この対比はやや極端に映るかもしれませんが、ディレクション不在のプロジェクトでは、程度の差こそあれ右側の状態に近づいていきやすいものです。


まとめ

Webディレクターは、デザイナーでもエンジニアでもない立場から、制作の全体を通して判断を下し続ける存在です。その仕事は目に見えにくいからこそ、発注者が理解しておく価値があります。

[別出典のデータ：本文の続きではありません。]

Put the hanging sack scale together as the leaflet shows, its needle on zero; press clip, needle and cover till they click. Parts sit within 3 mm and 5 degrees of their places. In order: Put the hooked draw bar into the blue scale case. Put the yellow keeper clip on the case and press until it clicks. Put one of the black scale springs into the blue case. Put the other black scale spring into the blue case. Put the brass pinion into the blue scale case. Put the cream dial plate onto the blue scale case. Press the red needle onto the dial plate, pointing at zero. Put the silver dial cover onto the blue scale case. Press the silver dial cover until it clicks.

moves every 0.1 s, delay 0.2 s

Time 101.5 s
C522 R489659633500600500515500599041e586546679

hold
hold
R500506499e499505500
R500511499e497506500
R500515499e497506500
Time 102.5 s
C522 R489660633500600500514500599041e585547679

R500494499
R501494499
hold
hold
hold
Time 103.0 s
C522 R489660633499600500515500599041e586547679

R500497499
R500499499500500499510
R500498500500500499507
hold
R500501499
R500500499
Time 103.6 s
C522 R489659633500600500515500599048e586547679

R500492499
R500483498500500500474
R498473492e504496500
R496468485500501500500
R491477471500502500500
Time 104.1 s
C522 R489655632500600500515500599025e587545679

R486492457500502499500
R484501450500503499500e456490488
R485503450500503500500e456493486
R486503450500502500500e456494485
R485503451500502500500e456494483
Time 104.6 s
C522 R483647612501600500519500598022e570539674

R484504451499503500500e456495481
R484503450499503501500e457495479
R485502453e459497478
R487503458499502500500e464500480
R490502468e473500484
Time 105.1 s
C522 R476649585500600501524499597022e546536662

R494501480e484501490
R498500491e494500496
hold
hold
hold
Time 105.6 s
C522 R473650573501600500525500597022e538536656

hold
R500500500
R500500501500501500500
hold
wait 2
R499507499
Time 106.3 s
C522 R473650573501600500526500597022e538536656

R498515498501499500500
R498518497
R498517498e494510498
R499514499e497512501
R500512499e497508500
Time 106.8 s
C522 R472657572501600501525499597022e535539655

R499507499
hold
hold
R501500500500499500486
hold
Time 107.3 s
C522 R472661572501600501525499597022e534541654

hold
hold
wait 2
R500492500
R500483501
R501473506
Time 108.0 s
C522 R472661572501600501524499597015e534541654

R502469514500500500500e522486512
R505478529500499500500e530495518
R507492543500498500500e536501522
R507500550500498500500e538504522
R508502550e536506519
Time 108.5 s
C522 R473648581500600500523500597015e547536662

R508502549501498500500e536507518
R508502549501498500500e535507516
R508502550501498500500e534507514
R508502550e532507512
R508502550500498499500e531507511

  • ディレクターの本質は「判断」にある。進行管理ではなく、「何を、誰に、どんな順番で伝えるか」を決め続ける仕事
  • 戦略から運用までを一本の線でつなぐ。流れのどこかが途切れると、サイトの価値は少しずつ薄まっていく
  • 発注者にもできることがある。ヒアリングに備え、判断の理由を聞き、対話を重ねることで、サイトの質は確実に上がる

「なぜディレクション費がかかるのか」に疑問を感じたことがあるなら、この記事を読み終えたあとにもう一度見積書を眺めてみてください。その費用の向こう側にある「考え抜く時間」の重みが、少しだけ変わって見えるかもしれません。


よくある質問

よくある質問

Webディレクターとプロジェクトマネージャーは何が違いますか?

プロジェクトマネージャーはスケジュール・予算・リソースの管理に軸足を置くのに対し、Webディレクターは「何を作るか」「なぜこう作るか」というコンテンツや設計の判断に軸足を置きます。両方を兼ねる場合もありますが、求められる能力の重心が異なります。

小規模なサイトでもディレクターは必要ですか?

ページ数の少ない小規模サイトであれば、デザイナーがディレクションを兼ねることもあります。ただし「何を載せるか」「どんな順番で見せるか」の判断は、サイトの規模に関係なく必要です。ディレクターを立てるかどうかより、その判断を誰が責任を持って行うのかを明確にしておくことが大切です。

ディレクターの良し悪しはどこで判断できますか?

判断の理由を言語化できるかどうかが一つの目安です。「なぜこの構成なのか」と聞いたとき、ビジネスの文脈やユーザーの行動を根拠にして説明できるディレクターは、感覚ではなく論理で判断しています。逆に「経験上こうです」としか答えられない場合は、注意が必要かもしれません。

発注者はディレクターに何を伝えればよいですか?

「こんなサイトにしてほしい」という完成形よりも、「今こういう課題がある」「こんな人に来てほしい」という背景のほうが重要です。課題と目的を共有できれば、ディレクターはそこから最適な設計を組み立てることができます。参考サイトのURLがあれば、「このサイトのどこが良いと思ったか」まで伝えると、方向性の共有がさらに早くなります。

ディレクション費の相場はどのくらいですか?

プロジェクトの規模や内容によって大きく異なるため、一概には言えません。見積書にディレクション費が明記されている場合は、「この費用で具体的にどんな作業をしていただけますか」と聞いてみるのが確実です。内訳を説明してもらうことで、その制作会社がディレクションにどれだけ力を入れているかも見えてきます。